Tanya Thorsin, a retail marketing executive, think the theft problem creates an opportunity for brands.
“Porch piracy puts a spotlight on something retail leaders know well: the customer experience does not end at checkout. It ends at delivery,” she wrote on RetailWire.
Brands, she noted, can build stronger relationships with customers based on how they handle delivery and missing packages.
“The brands that lead here will not just replace packages. They will design a smoother, smarter experience around real customer behavior, by market, by order value, and by risk. That is how you protect margin, strengthen loyalty, and turn fulfillment into a competitive advantage,” she shared.
Antonio Colicchio, the founder of The Returns Guy, a consultancy focused exclusively on helping retailers reduce, optimize, and rethink returns. pointed out that online retailers have created their own problem.
“In-store, if something is stolen from your car after purchase, you don’t go back for a refund; you accept the loss. E-commerce has trained a different expectation,” he posted on RetailWire.

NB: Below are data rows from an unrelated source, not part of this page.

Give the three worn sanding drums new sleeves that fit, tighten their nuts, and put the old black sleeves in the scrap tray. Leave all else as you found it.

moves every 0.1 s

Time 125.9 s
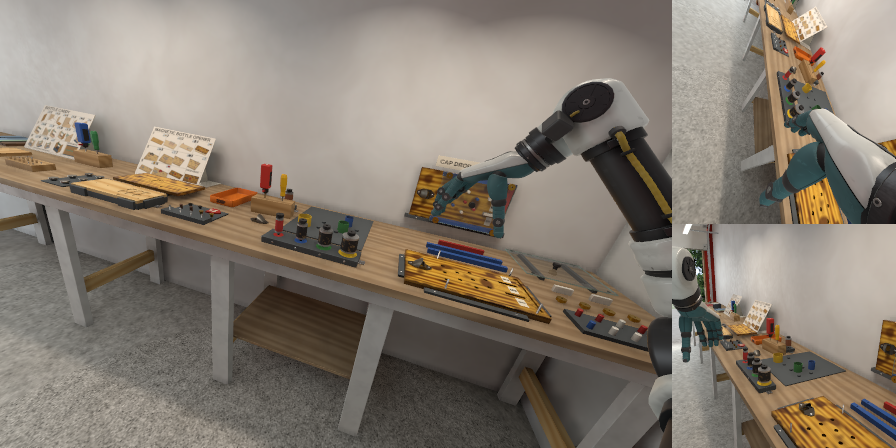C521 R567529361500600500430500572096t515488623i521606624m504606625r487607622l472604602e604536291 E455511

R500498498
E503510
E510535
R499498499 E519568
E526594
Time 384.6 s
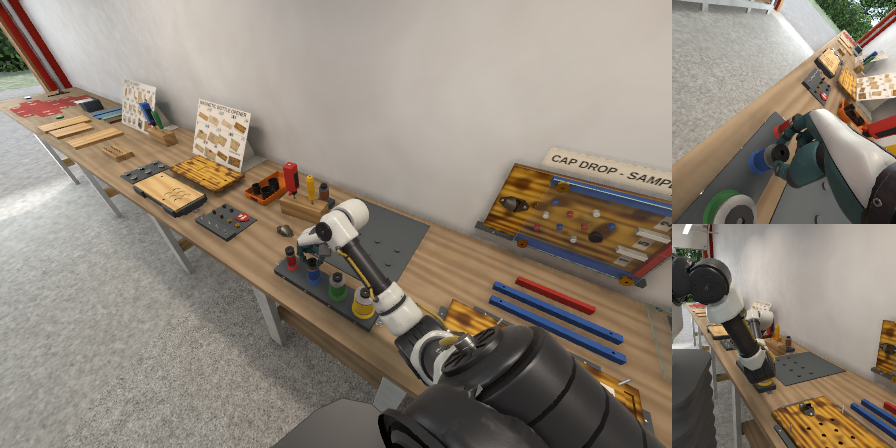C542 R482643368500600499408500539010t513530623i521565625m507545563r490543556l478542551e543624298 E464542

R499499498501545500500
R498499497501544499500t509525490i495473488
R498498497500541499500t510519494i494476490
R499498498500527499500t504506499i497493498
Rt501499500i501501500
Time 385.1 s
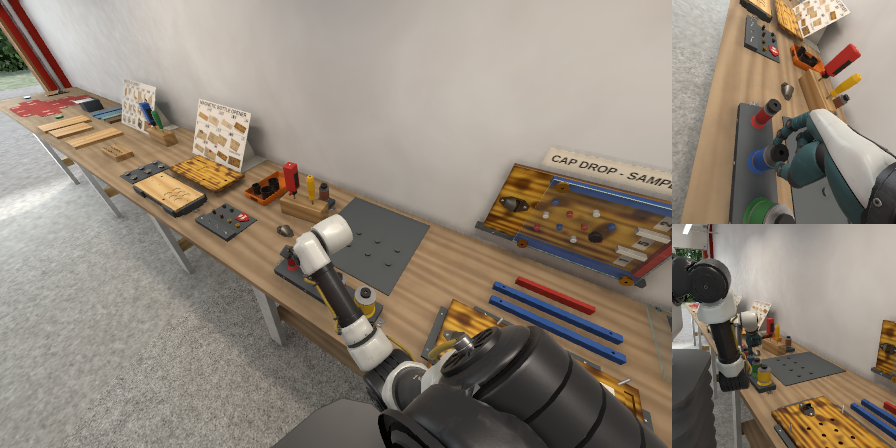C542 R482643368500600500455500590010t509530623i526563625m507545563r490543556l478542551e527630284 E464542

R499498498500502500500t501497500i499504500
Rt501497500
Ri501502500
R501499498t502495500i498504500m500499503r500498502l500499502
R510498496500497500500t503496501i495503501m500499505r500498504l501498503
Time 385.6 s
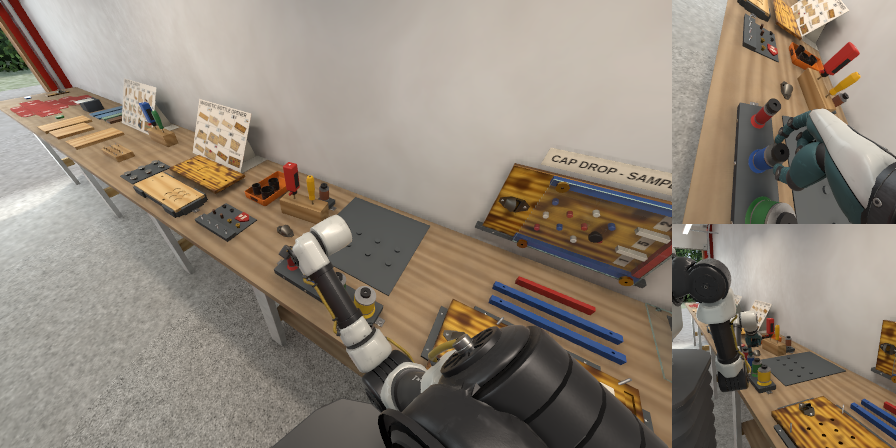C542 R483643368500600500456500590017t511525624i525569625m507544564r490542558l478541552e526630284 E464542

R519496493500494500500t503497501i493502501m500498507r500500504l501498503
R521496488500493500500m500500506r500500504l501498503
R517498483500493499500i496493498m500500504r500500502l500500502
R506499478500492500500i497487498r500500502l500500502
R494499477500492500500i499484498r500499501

There are, he added, viable solutions.
“The path forward isn’t blanket policies; it’s precision. Track incidents, understand customer lifetime value, and decide when to make the exception vs. when to stand firm,” he wrote. “And precision should evolve behavior. If you’ve already received an exception, the next order shouldn’t look the same; require a more secure delivery (signature, pickup, etc.).”